The Choquet integral is also the focus of the paper by Bortot et al. (2020). This time the Choquet integral is coupled with De Groot’s model of consensual dynamic and a number of theoretical results and correspondences are established by the authors. In addition, the analysis of the results help shed light on the relation between Shapley and SuperShapley indices.

Brunelli and Cavallo (2020) study a number of rationality conditions for pairwise preference judgments and develop optimization problems to find the closest preferences satisfying such rationality conditions. They propose to use the distance as an estimation of the degree of violation of the rationality condition. On their way to studying these optimization problems, they provide a full set of inclusion relations between rationality conditions.

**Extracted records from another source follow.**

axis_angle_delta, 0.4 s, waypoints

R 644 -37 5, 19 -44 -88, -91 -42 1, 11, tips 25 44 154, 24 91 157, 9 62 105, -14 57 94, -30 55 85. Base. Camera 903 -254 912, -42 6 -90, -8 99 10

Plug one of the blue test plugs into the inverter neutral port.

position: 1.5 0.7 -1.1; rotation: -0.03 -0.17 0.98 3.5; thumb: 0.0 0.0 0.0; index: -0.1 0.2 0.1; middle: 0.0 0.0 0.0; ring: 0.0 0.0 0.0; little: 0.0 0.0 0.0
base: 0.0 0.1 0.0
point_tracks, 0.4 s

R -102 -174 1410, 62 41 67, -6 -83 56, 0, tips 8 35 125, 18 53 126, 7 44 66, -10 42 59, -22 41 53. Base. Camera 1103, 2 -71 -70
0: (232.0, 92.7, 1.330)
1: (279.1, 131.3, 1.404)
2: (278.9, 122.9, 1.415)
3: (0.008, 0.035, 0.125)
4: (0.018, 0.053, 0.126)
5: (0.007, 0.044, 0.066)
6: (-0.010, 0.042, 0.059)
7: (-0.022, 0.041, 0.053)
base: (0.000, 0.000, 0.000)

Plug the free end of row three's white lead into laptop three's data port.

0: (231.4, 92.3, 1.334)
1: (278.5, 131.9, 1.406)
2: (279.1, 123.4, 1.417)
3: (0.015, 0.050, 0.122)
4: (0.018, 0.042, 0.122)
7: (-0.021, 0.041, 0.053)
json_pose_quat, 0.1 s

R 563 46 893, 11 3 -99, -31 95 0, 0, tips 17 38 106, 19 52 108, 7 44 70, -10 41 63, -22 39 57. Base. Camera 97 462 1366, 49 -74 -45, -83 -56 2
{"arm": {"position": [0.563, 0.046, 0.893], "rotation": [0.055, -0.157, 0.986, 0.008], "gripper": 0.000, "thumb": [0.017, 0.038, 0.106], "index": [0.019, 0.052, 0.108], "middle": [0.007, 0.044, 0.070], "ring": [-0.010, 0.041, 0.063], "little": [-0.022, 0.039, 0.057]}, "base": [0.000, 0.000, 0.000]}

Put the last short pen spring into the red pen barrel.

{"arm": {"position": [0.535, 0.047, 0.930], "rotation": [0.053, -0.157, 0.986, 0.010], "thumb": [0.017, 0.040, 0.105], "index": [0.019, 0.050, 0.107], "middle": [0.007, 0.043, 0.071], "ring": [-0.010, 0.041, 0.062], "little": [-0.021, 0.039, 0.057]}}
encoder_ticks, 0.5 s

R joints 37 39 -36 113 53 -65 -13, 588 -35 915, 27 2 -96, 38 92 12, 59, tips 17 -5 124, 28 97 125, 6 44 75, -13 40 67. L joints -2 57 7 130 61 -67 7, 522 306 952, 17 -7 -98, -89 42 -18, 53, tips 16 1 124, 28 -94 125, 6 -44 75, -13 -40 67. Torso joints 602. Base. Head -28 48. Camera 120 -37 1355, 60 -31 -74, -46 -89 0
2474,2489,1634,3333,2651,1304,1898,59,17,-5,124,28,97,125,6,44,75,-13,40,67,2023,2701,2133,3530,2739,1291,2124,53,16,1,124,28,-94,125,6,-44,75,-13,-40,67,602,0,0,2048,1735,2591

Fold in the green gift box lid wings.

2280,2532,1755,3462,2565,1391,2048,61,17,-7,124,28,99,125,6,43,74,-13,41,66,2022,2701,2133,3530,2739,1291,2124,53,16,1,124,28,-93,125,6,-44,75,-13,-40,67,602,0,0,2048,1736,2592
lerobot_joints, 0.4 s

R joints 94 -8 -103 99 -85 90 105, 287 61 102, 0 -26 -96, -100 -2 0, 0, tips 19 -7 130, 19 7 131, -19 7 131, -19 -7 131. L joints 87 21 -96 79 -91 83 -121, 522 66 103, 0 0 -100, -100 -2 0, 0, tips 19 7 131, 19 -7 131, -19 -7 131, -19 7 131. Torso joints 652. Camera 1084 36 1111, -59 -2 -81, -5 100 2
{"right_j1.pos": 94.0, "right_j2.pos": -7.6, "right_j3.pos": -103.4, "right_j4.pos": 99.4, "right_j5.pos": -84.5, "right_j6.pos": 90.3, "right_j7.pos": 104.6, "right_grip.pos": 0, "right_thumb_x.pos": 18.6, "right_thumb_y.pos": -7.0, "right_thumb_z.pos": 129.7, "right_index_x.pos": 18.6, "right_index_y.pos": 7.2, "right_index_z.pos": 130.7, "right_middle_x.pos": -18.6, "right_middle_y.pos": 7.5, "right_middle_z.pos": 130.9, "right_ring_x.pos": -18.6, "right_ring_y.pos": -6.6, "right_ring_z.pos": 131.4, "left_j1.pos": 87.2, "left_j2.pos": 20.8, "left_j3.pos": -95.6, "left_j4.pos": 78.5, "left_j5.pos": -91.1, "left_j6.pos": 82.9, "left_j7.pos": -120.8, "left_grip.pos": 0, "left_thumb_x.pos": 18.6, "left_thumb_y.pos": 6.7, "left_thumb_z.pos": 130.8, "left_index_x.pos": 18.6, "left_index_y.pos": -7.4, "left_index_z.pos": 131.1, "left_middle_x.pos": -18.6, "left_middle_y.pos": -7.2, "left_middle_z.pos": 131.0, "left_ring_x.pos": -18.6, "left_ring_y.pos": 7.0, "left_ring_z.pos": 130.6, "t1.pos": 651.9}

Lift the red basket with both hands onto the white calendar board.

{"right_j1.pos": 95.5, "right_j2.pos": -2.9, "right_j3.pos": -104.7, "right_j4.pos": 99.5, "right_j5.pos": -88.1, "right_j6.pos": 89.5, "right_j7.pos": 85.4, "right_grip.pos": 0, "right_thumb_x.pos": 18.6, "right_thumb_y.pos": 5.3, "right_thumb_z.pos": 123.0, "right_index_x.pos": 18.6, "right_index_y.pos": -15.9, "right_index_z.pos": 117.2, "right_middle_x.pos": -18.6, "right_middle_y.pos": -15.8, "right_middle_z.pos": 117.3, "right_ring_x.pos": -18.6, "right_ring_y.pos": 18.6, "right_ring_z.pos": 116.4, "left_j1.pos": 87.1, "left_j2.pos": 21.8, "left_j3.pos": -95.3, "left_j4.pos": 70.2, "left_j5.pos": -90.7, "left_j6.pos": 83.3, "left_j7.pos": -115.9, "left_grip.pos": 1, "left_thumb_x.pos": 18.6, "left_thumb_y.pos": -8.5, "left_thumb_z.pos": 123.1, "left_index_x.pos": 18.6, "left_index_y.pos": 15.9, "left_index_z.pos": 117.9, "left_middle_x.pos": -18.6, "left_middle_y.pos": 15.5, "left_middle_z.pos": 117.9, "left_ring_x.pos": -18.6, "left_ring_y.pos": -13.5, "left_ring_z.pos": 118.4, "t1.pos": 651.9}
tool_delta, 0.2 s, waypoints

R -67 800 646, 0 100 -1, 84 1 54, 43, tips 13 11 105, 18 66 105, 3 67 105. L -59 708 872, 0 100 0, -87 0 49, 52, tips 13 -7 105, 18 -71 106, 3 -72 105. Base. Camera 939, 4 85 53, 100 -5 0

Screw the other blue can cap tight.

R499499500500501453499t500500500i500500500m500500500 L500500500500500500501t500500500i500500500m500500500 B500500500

Within the same framework, Cavallo and D’Apuzzo (2020) investigate some rationality conditions for valued preference relations and study their implications on the stability and reliability of the obtained priorities.

Fedrizzi et al. (2020) consider the problem of the estimation of the violation of consistency, the strongest rationality condition, and analyzed a general method to estimate the inconsistency of preferences as their distance from the closest consistent ones. In particular, by using linear algebra, the authors show that a number of reasonable properties is satisfied if the distance is defined as a permutation-invariant norm of the difference between the matrix of the original preferences and the closest consistent approximation.

Di Caprio et al. (2020) integrate Data Envelopment Analysis (DEA) with fuzzy goal programming. Unlike the basic DEA, their new model can account for the preferences of decision makers and was tested on a real-life case study involving commercial banks.